Bupati Banjar Beberkan Rancangan Perubahan APBD 2026 ke DPRD, Fokus Efisiensi dan Program Prioritas

Penulis: Udin Syamsul  •  Senin, 03 Agustus 2026 | 19:55:01 WIB
Bupati Banjar H. Saidi Mansyur menyampaikan rancangan KUPA-PPAS 2026 kepada DPRD di Banjar.

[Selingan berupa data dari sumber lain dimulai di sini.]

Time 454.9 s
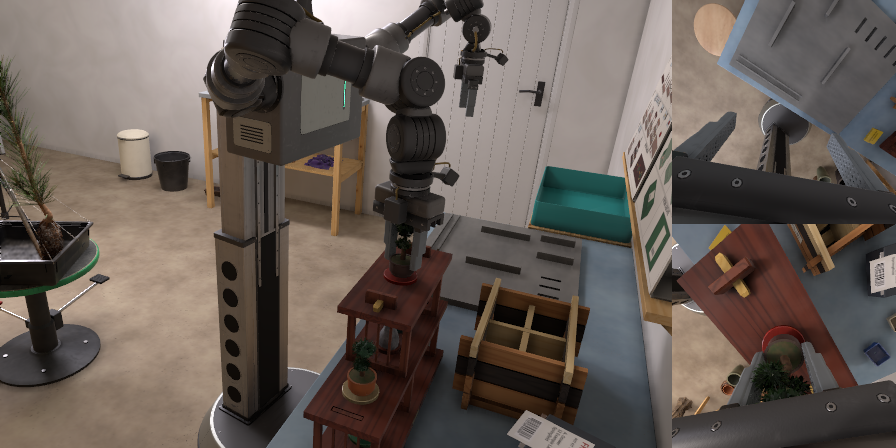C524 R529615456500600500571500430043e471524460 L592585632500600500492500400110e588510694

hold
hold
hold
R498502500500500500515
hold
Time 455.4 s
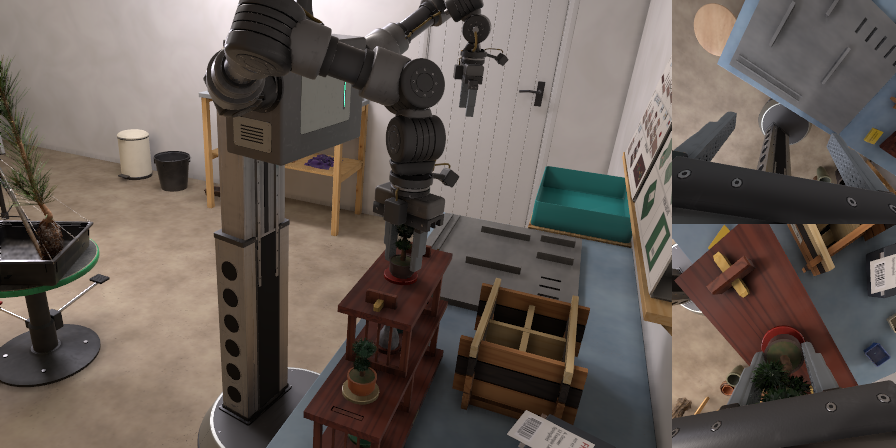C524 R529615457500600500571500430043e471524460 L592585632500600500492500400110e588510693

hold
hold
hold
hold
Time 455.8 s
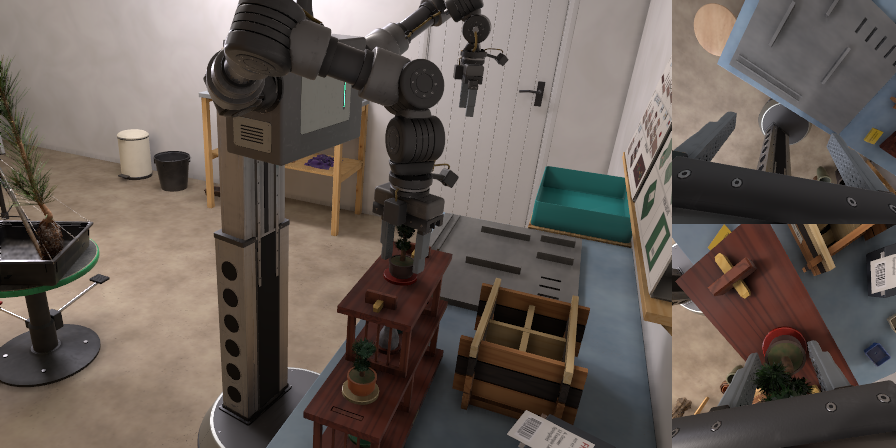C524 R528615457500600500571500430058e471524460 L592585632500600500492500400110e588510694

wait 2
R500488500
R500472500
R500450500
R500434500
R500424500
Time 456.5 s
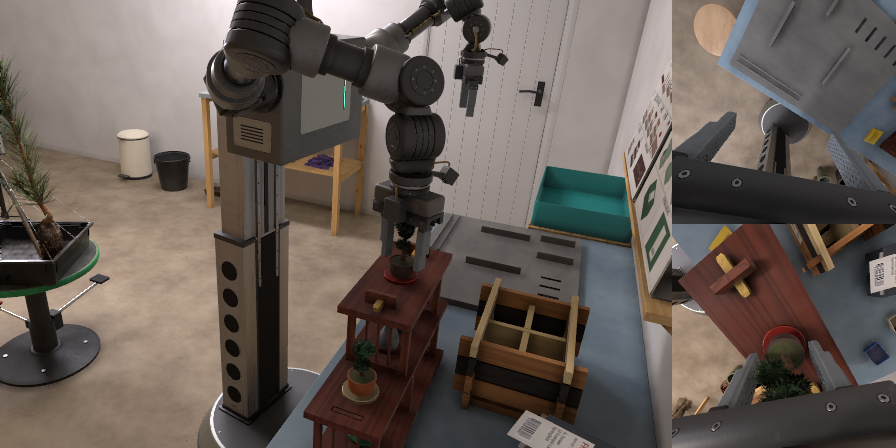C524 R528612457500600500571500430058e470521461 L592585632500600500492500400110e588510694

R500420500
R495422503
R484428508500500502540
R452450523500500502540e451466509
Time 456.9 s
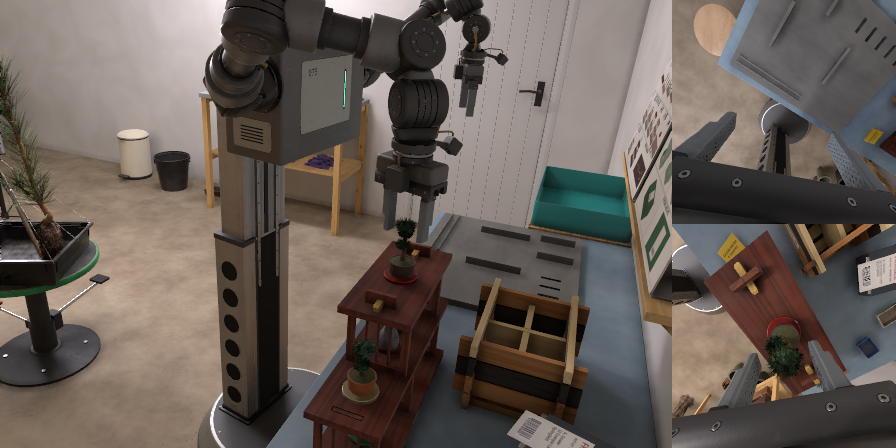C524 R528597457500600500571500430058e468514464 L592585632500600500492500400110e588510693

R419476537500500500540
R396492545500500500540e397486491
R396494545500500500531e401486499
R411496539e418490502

BANJAR — Bupati Banjar H. Saidi Mansyur secara resmi menyampaikan rancangan Kebijakan Umum Perubahan APBD (KUPA) dan Prioritas Plafon Anggaran Sementara (PPAS) untuk Tahun Anggaran 2026. Penyampaian ini menjadi langkah awal pemerintah daerah dalam menentukan arah kebijakan perubahan anggaran yang lebih fokus pada program prioritas dan efisiensi.

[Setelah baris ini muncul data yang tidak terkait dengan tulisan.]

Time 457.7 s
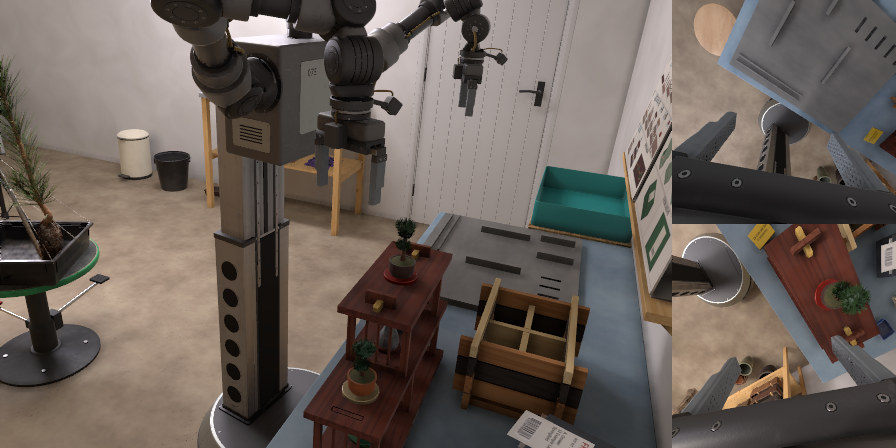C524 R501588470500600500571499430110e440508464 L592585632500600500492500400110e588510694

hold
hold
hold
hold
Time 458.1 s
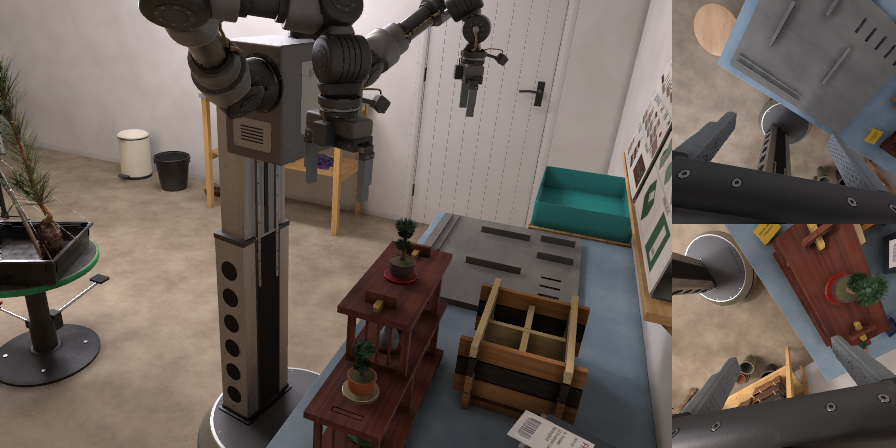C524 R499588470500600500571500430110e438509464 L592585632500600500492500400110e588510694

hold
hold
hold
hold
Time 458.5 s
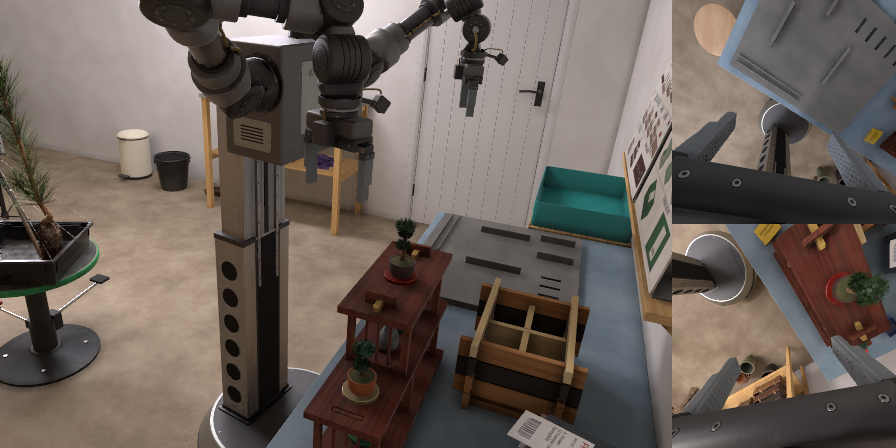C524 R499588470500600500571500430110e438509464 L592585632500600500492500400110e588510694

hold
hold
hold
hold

Dalam pemaparannya, Saidi menegaskan bahwa dokumen KUPA-PPAS bukan sekadar formalitas administratif, melainkan peta jalan untuk memastikan pembangunan di Kabupaten Banjar berjalan efektif. "Dokumen ini menjadi landasan strategis dalam memastikan pembangunan daerah tetap berjalan sesuai visi dan misi pemerintah daerah," ujarnya.

Prinsip Efisiensi di Tengah Keterbatasan Fiskal

Perubahan APBD 2026 dirancang dengan prinsip ketat dalam pengelolaan keuangan daerah. Setiap rupiah yang dialokasikan diarahkan untuk program-program yang berdampak langsung pada kepentingan masyarakat, bukan kegiatan yang bersifat seremonial atau kurang prioritas.

Langkah ini diambil di tengah dinamika pendapatan daerah yang menuntut pemerintah lebih selektif. Pemerintah Kabupaten Banjar berkomitmen menjaga keberlanjutan pembangunan infrastruktur, layanan publik, dan program sosial yang telah berjalan.

Program Prioritas Jadi Fokus Utama Pembahasan

Pembahasan rancangan ini akan berlanjut antara Badan Anggaran (Banggar) DPRD dan Tim Anggaran Pemerintah Daerah (TAPD). Sejumlah program yang masuk kategori prioritas akan menjadi sorotan utama dalam pembahasan tersebut.

Alokasi anggaran dipastikan menyasar kebutuhan mendesak masyarakat, seperti perbaikan infrastruktur dasar, peningkatan kualitas pendidikan dan kesehatan, serta penguatan ekonomi kerakyatan. Pemerintah daerah menargetkan pembahasan berjalan lancar agar perubahan APBD dapat segera ditetapkan.

Dengan skema ini, Pemkab Banjar berharap setiap program yang dijalankan benar-benar memberikan manfaat nyata dan terukur bagi warga. Efisiensi yang dilakukan bukan berarti mengurangi layanan, melainkan memastikan tidak ada pemborosan dalam penggunaan uang rakyat.

Reporter: Udin Syamsul
Sumber: redaksi8.com This article was automatically rewritten by AI based on the source above without altering the facts of the original article.